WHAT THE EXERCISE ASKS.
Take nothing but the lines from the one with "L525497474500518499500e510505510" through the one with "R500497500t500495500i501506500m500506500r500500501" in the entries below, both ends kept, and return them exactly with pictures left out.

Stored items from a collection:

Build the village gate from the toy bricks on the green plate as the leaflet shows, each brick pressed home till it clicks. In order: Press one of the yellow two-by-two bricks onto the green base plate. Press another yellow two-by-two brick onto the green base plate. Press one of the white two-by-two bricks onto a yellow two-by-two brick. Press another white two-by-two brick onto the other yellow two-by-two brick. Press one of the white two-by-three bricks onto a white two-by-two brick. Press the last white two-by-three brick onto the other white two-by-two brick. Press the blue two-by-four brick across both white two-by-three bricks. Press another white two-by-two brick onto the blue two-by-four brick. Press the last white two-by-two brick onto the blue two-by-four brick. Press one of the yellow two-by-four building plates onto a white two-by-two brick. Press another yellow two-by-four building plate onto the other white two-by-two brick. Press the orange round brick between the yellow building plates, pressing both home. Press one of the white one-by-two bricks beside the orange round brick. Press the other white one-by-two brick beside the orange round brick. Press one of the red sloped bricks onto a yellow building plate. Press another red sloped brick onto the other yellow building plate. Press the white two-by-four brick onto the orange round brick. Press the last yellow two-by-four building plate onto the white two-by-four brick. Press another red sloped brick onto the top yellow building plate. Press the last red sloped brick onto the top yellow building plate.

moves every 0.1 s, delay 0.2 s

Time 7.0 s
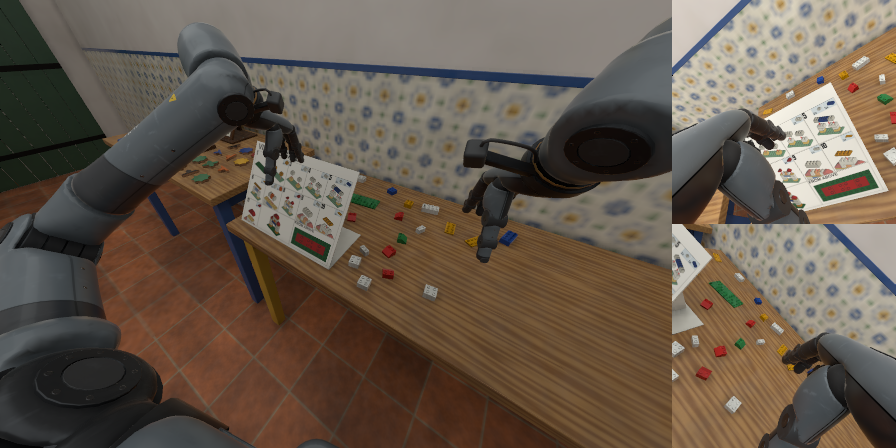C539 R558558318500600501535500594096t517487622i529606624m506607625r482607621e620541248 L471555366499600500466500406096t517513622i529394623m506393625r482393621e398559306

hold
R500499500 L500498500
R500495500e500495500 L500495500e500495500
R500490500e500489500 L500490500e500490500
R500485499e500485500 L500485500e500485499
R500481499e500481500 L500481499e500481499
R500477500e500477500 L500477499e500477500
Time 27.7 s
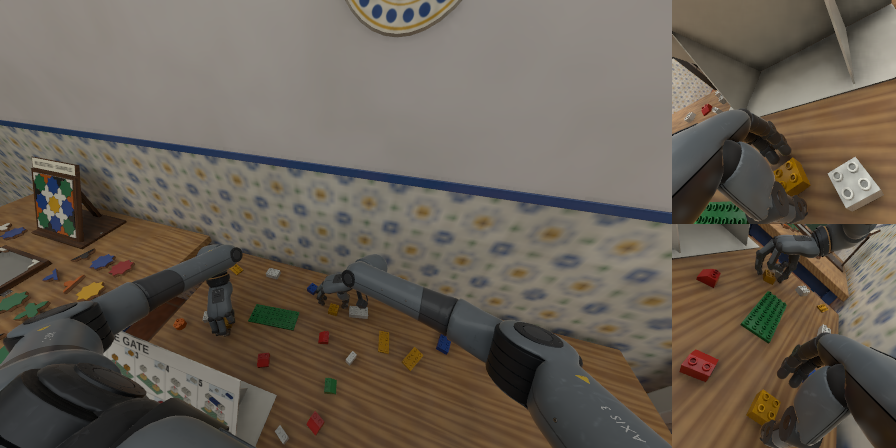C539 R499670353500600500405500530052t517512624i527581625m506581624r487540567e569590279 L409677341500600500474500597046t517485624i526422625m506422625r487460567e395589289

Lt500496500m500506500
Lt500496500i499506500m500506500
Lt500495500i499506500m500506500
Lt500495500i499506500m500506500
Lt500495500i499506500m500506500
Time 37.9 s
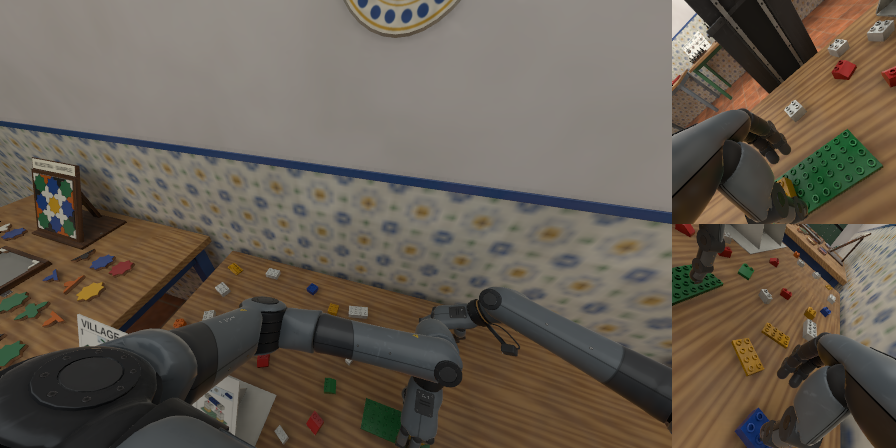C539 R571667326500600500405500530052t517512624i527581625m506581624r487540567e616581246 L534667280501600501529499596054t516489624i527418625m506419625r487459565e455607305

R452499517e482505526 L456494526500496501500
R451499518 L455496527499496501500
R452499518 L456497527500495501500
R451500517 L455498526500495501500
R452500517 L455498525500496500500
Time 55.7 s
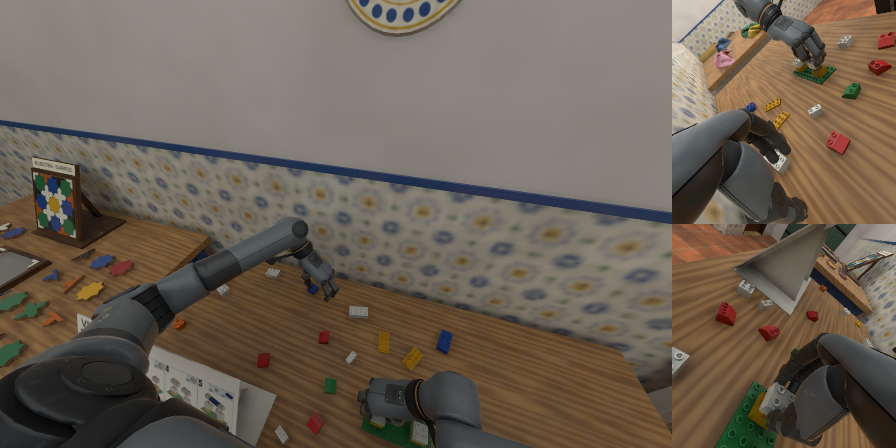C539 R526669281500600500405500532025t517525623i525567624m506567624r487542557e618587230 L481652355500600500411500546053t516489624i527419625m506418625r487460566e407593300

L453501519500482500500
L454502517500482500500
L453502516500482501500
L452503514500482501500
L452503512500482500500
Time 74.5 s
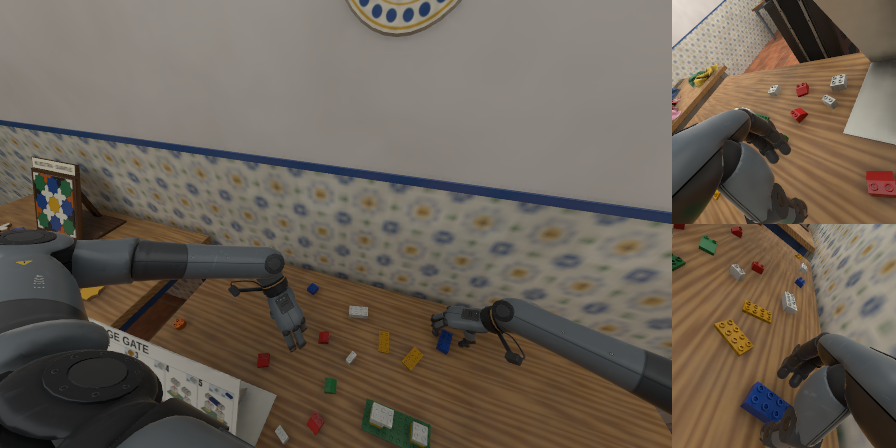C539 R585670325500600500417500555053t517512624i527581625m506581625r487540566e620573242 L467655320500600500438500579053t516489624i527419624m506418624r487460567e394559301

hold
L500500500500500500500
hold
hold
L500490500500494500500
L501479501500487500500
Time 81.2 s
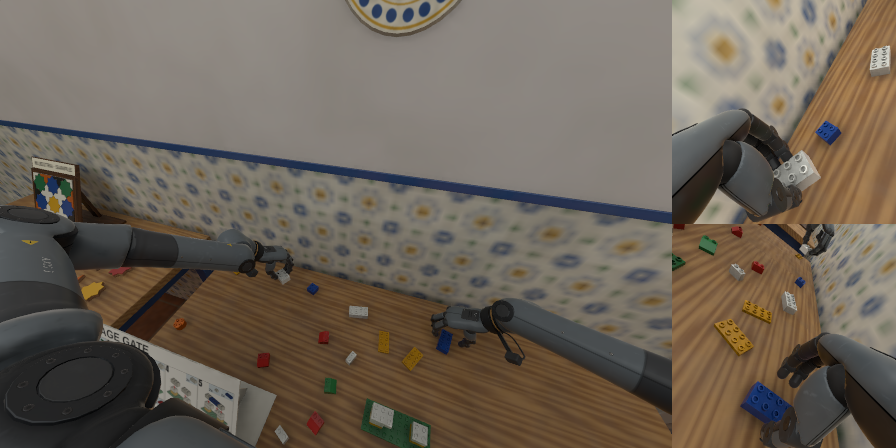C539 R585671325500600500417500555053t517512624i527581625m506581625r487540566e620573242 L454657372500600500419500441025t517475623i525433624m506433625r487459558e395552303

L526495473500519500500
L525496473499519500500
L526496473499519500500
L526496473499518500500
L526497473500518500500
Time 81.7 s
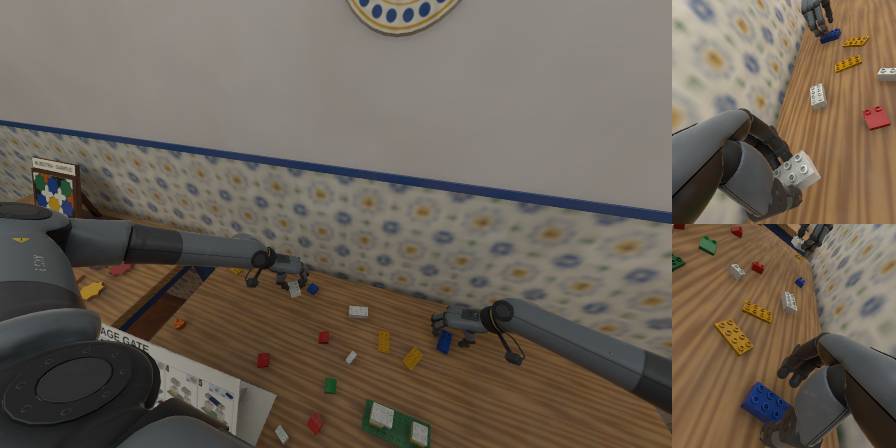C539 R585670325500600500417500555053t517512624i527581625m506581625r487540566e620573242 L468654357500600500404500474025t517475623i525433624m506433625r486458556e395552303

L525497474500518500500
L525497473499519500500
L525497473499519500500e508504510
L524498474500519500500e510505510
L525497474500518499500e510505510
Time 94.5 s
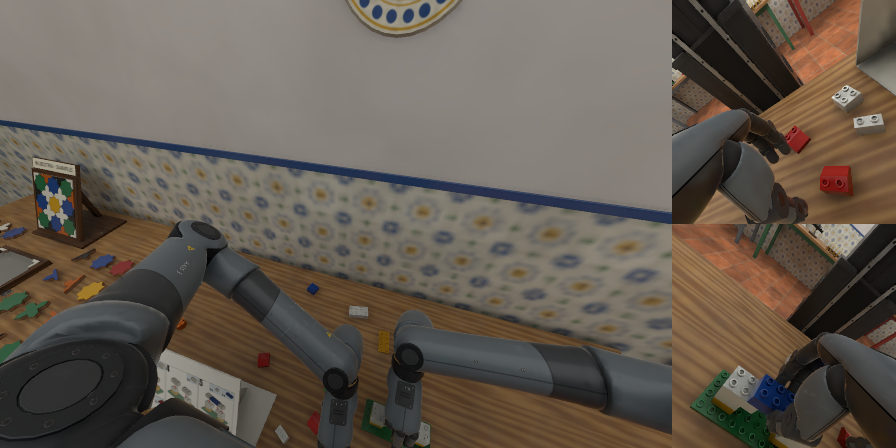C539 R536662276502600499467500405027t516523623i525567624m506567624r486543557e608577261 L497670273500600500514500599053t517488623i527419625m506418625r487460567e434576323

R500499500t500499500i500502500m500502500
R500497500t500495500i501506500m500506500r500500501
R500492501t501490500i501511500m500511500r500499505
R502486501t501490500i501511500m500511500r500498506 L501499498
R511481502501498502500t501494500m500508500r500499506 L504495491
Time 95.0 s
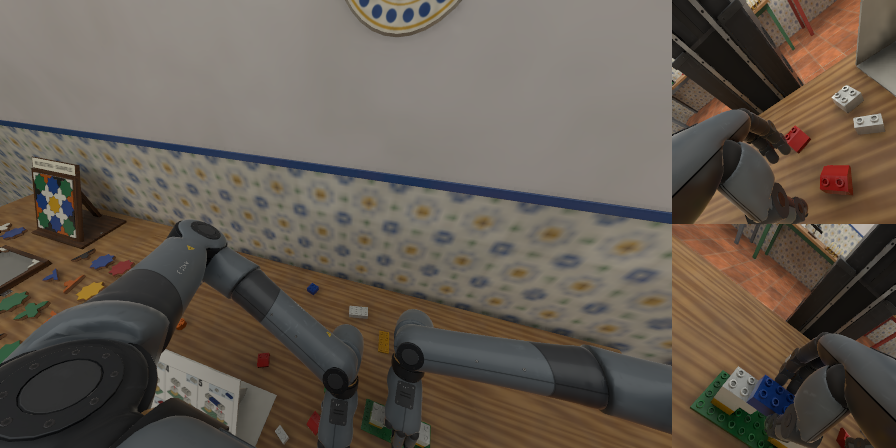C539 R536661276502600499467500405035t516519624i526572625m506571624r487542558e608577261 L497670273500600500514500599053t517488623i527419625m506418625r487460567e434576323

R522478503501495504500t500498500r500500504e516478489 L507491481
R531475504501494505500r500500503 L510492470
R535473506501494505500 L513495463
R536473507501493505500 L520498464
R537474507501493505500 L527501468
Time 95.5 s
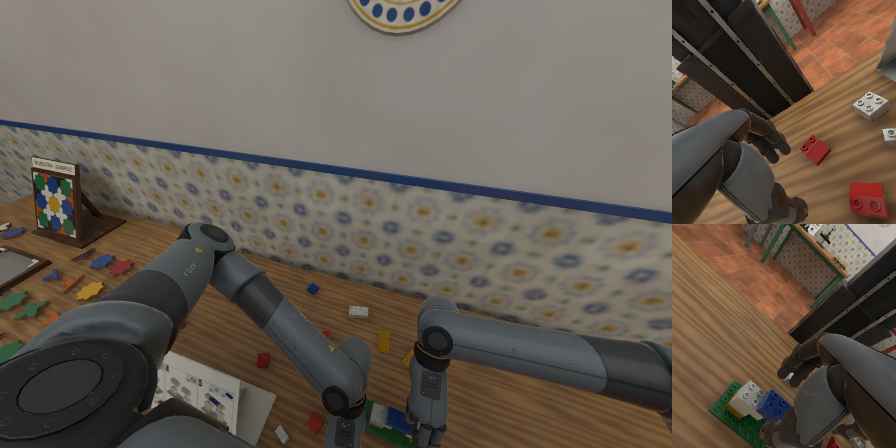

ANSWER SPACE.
L525497474500518499500e510505510
Time 94.5 s
C539 R536662276502600499467500405027t516523623i525567624m506567624r486543557e608577261 L497670273500600500514500599053t517488623i527419625m506418625r487460567e434576323

R500499500t500499500i500502500m500502500
R500497500t500495500i501506500m500506500r500500501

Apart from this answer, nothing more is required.